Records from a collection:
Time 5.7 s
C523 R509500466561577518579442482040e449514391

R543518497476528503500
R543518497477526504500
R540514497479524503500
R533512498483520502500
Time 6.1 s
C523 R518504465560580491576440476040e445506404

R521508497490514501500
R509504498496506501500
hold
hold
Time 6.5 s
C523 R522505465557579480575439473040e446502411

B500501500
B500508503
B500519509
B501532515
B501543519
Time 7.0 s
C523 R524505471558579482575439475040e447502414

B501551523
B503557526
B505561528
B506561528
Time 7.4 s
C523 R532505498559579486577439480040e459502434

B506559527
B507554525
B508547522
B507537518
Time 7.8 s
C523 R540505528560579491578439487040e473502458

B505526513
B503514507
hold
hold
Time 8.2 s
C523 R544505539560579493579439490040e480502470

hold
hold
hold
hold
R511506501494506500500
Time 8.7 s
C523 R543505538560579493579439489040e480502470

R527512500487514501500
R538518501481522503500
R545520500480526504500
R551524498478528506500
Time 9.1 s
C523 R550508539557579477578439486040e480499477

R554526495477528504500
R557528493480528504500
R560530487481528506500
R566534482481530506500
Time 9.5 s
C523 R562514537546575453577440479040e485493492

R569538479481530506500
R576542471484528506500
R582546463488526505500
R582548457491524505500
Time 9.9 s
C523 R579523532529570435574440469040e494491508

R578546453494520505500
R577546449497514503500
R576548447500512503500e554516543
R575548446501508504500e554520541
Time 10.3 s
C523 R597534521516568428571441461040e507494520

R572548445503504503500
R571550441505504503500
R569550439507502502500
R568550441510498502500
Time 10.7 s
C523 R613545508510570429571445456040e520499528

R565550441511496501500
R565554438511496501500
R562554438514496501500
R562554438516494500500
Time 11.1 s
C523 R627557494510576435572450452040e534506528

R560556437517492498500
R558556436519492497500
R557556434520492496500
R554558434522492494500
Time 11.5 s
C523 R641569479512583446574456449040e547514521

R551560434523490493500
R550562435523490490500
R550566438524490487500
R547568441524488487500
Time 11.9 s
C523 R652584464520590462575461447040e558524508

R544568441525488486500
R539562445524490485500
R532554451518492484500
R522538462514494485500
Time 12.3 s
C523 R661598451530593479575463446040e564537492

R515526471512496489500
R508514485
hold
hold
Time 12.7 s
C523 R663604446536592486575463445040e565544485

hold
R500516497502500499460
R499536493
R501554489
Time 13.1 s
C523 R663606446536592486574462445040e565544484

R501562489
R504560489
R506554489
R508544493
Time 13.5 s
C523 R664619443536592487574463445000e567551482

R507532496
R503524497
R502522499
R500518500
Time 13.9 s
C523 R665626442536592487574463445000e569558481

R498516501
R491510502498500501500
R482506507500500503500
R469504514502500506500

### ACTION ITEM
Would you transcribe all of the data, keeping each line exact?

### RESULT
Time 5.7 s
C523 R509500466561577518579442482040e449514391

R543518497476528503500
R543518497477526504500
R540514497479524503500
R533512498483520502500
Time 6.1 s
C523 R518504465560580491576440476040e445506404

R521508497490514501500
R509504498496506501500
hold
hold
Time 6.5 s
C523 R522505465557579480575439473040e446502411

B500501500
B500508503
B500519509
B501532515
B501543519
Time 7.0 s
C523 R524505471558579482575439475040e447502414

B501551523
B503557526
B505561528
B506561528
Time 7.4 s
C523 R532505498559579486577439480040e459502434

B506559527
B507554525
B508547522
B507537518
Time 7.8 s
C523 R540505528560579491578439487040e473502458

B505526513
B503514507
hold
hold
Time 8.2 s
C523 R544505539560579493579439490040e480502470

hold
hold
hold
hold
R511506501494506500500
Time 8.7 s
C523 R543505538560579493579439489040e480502470

R527512500487514501500
R538518501481522503500
R545520500480526504500
R551524498478528506500
Time 9.1 s
C523 R550508539557579477578439486040e480499477

R554526495477528504500
R557528493480528504500
R560530487481528506500
R566534482481530506500
Time 9.5 s
C523 R562514537546575453577440479040e485493492

R569538479481530506500
R576542471484528506500
R582546463488526505500
R582548457491524505500
Time 9.9 s
C523 R579523532529570435574440469040e494491508

R578546453494520505500
R577546449497514503500
R576548447500512503500e554516543
R575548446501508504500e554520541
Time 10.3 s
C523 R597534521516568428571441461040e507494520

R572548445503504503500
R571550441505504503500
R569550439507502502500
R568550441510498502500
Time 10.7 s
C523 R613545508510570429571445456040e520499528

R565550441511496501500
R565554438511496501500
R562554438514496501500
R562554438516494500500
Time 11.1 s
C523 R627557494510576435572450452040e534506528

R560556437517492498500
R558556436519492497500
R557556434520492496500
R554558434522492494500
Time 11.5 s
C523 R641569479512583446574456449040e547514521

R551560434523490493500
R550562435523490490500
R550566438524490487500
R547568441524488487500
Time 11.9 s
C523 R652584464520590462575461447040e558524508

R544568441525488486500
R539562445524490485500
R532554451518492484500
R522538462514494485500
Time 12.3 s
C523 R661598451530593479575463446040e564537492

R515526471512496489500
R508514485
hold
hold
Time 12.7 s
C523 R663604446536592486575463445040e565544485

hold
R500516497502500499460
R499536493
R501554489
Time 13.1 s
C523 R663606446536592486574462445040e565544484

R501562489
R504560489
R506554489
R508544493
Time 13.5 s
C523 R664619443536592487574463445000e567551482

R507532496
R503524497
R502522499
R500518500
Time 13.9 s
C523 R665626442536592487574463445000e569558481

R498516501
R491510502498500501500
R482506507500500503500
R469504514502500506500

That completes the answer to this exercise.